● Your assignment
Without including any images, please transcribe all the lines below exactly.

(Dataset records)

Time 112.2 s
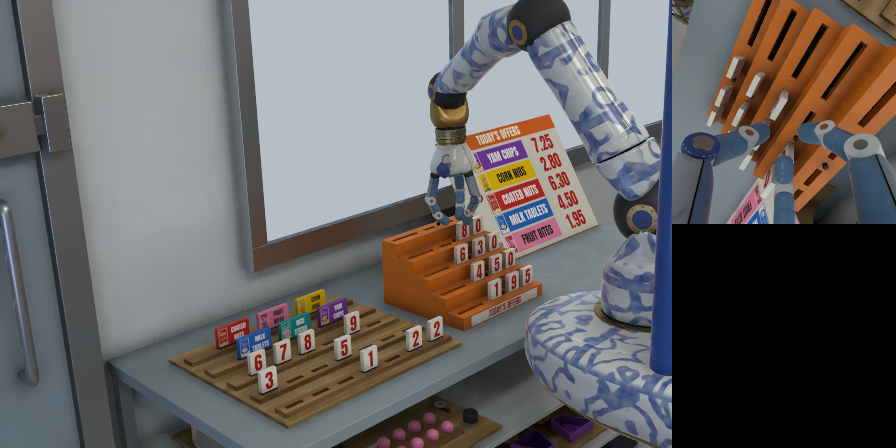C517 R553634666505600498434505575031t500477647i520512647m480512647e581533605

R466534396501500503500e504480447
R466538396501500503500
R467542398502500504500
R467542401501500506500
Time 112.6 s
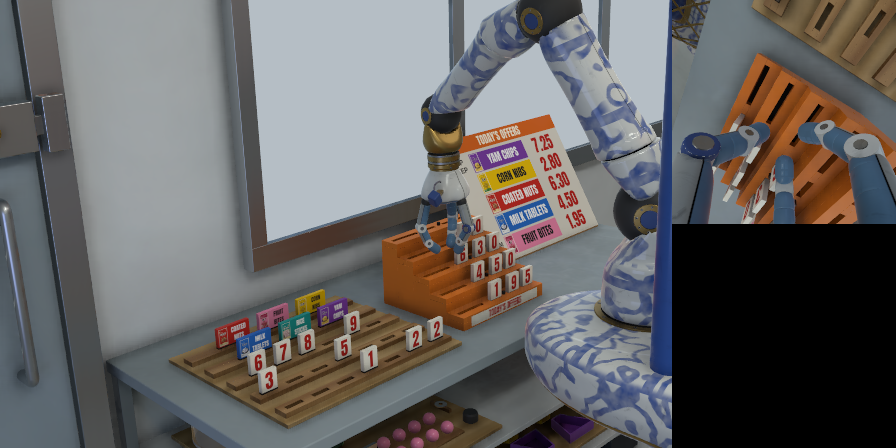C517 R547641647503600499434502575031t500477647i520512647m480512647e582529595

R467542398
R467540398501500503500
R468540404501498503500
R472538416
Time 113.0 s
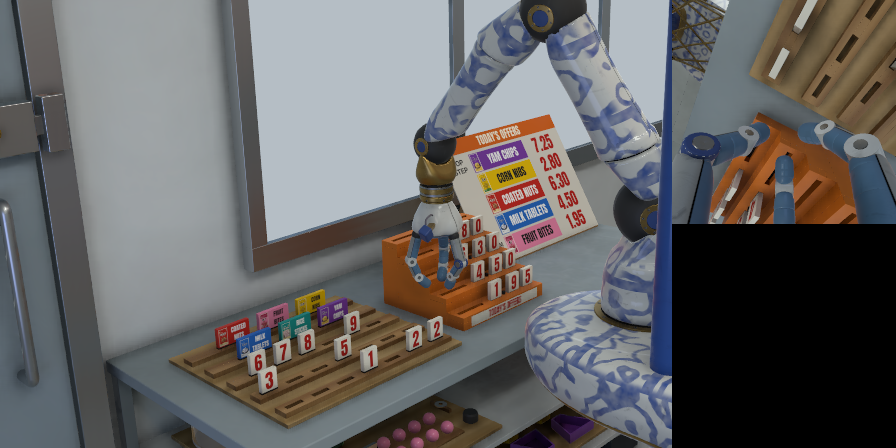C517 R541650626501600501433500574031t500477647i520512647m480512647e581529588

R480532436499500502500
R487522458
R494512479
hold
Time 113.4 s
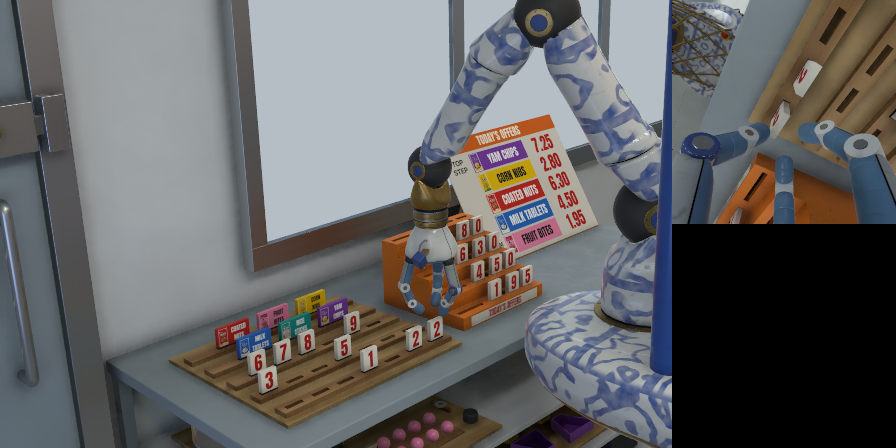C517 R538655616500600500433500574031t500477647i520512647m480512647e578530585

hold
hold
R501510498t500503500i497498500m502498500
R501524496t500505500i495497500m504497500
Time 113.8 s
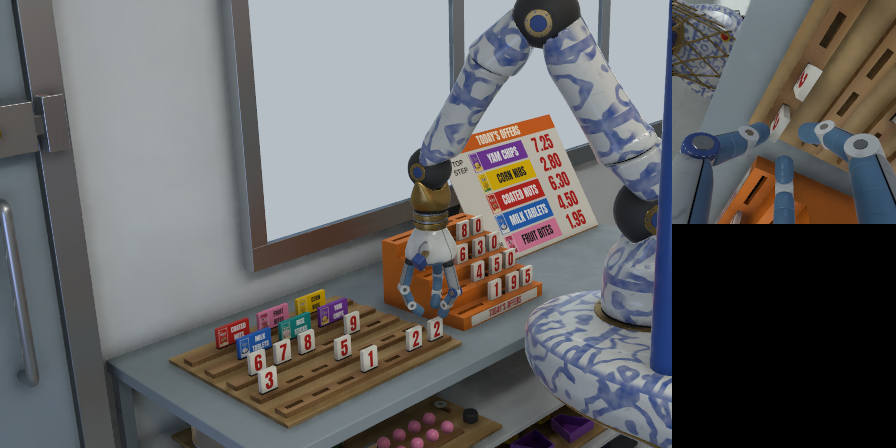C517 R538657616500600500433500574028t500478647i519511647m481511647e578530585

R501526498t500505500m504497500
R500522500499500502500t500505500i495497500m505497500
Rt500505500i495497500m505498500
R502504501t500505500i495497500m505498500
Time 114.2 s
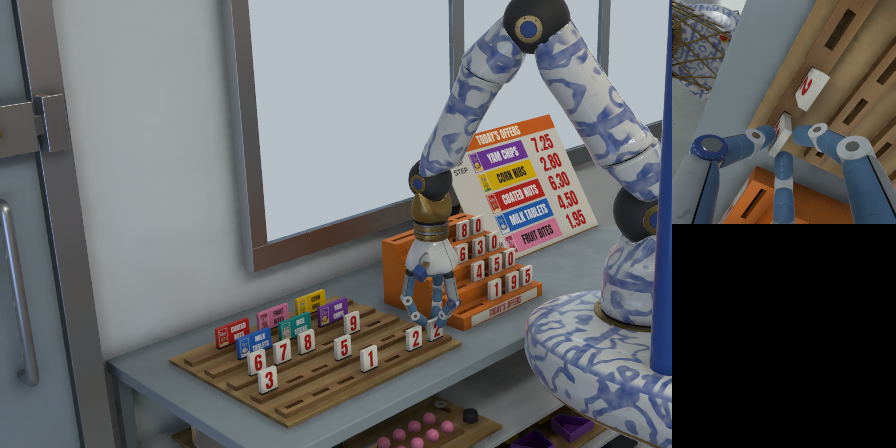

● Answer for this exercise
Time 112.2 s
C517 R553634666505600498434505575031t500477647i520512647m480512647e581533605

R466534396501500503500e504480447
R466538396501500503500
R467542398502500504500
R467542401501500506500
Time 112.6 s
C517 R547641647503600499434502575031t500477647i520512647m480512647e582529595

R467542398
R467540398501500503500
R468540404501498503500
R472538416
Time 113.0 s
C517 R541650626501600501433500574031t500477647i520512647m480512647e581529588

R480532436499500502500
R487522458
R494512479
hold
Time 113.4 s
C517 R538655616500600500433500574031t500477647i520512647m480512647e578530585

hold
hold
R501510498t500503500i497498500m502498500
R501524496t500505500i495497500m504497500
Time 113.8 s
C517 R538657616500600500433500574028t500478647i519511647m481511647e578530585

R501526498t500505500m504497500
R500522500499500502500t500505500i495497500m505497500
Rt500505500i495497500m505498500
R502504501t500505500i495497500m505498500
Time 114.2 s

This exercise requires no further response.